The soldiers continued to question Cioffi and her crew, but offered no explanations.
“Nobody told us why we were arrested,” he said. “Nobody told us if we’d committed a crime. It was just interrogation and taking us back to the room.”
While Bisina admits that the experience itself was not a good one, it helped draw attention to the Niger Delta.
“For me, I never regretted that I was arrested even though the experience was not a pleasant one,” he said. “The good side of it was that it has worked to further the issues to the international arena. The Niger Delta is where the oil is coming from.”
“Stability in the region is very strategic to global energy issues,” he added. “If we wait until there is a full-blown war in the region, it would affect the entire globe.”
Since his release from the authorities in Abuja, Bisina has filed suit with the Nigerian Federal government claiming that his arrest was unconstitutional and illegal.
In the suit, Bisina has asked for 15 million naira in damages, which includes 5 million naira in damages for the unlawful arrest and 10 million naira in damages for the unlawful and unconstitutional torture and detention. The amount is roughly equal to $127,000.

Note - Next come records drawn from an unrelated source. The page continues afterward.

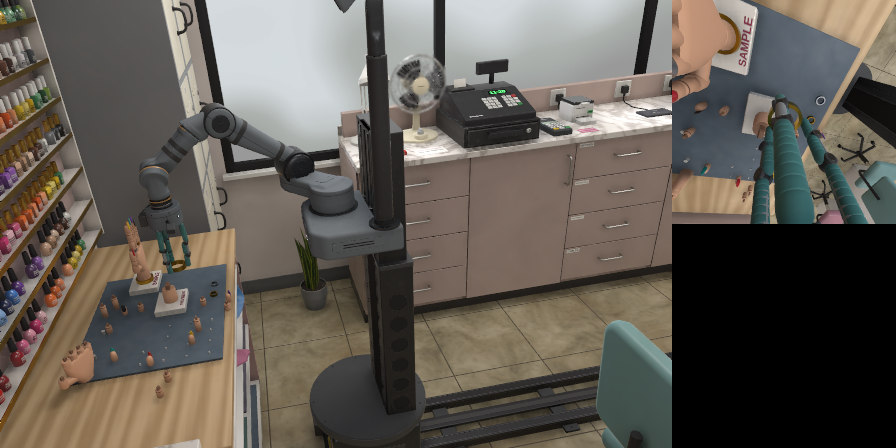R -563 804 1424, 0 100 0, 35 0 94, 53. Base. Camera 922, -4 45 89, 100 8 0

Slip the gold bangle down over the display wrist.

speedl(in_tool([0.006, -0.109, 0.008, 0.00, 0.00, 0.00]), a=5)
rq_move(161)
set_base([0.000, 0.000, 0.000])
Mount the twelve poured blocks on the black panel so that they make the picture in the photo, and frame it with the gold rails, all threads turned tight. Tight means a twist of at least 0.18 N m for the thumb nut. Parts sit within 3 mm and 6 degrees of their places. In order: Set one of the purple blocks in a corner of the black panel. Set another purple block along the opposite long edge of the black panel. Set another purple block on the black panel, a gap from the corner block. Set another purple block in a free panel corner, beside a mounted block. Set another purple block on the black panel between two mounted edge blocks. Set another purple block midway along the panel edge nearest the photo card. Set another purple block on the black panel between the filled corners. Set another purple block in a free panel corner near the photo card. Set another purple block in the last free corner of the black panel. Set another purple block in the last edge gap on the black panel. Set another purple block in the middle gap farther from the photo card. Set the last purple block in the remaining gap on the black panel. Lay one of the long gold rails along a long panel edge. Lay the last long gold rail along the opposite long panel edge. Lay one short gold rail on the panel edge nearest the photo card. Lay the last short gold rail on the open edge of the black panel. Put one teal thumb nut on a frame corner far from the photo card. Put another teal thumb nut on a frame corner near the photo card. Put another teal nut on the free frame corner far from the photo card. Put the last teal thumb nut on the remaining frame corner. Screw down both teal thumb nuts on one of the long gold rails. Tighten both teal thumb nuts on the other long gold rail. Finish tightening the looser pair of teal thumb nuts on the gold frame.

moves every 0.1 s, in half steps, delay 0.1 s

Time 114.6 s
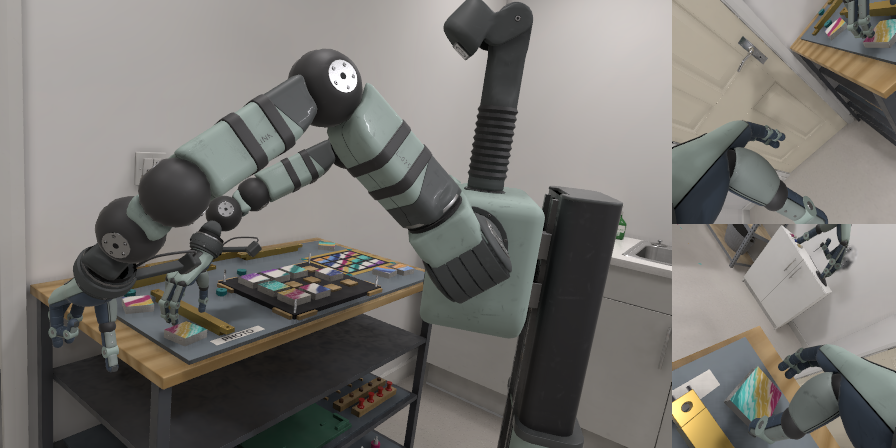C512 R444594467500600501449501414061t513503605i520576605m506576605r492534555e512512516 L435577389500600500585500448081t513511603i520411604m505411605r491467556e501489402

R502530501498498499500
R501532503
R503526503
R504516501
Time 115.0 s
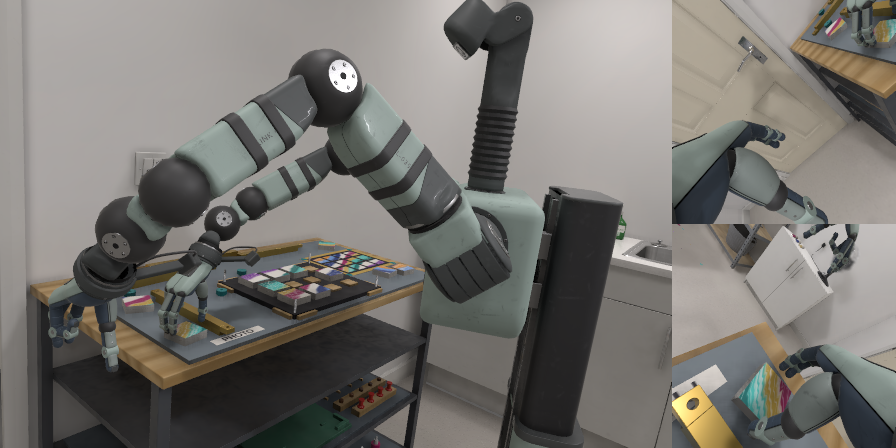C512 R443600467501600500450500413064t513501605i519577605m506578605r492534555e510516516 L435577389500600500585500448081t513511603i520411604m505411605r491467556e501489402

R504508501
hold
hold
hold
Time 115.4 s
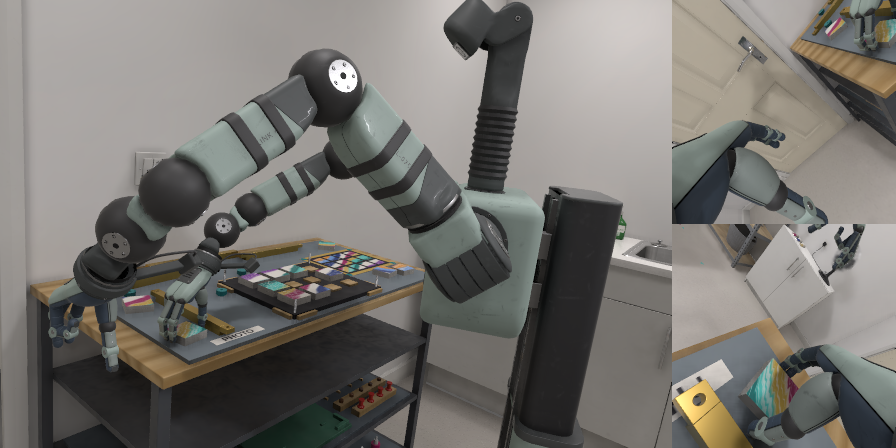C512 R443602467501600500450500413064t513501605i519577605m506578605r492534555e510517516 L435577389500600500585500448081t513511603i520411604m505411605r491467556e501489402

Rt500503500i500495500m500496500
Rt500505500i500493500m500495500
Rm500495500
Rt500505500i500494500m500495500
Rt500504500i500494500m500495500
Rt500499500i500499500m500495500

Bisina will return to Nigeria in the next week or so.
But before he goes, Bisina will speak to South End residents about his experiences in Nigeria at 7 p.m. Sunday, June 1 at Langley United Methodist Church Fellowship Hall.
The event will include a short cut of the “Sweet Crude” documentary, a discussion about the recent events in the delta and a dialogue between Bisina and Giraffe Heroes Project president John Graham, who was previously a U.S. diplomat for African Affairs during the Carter administration.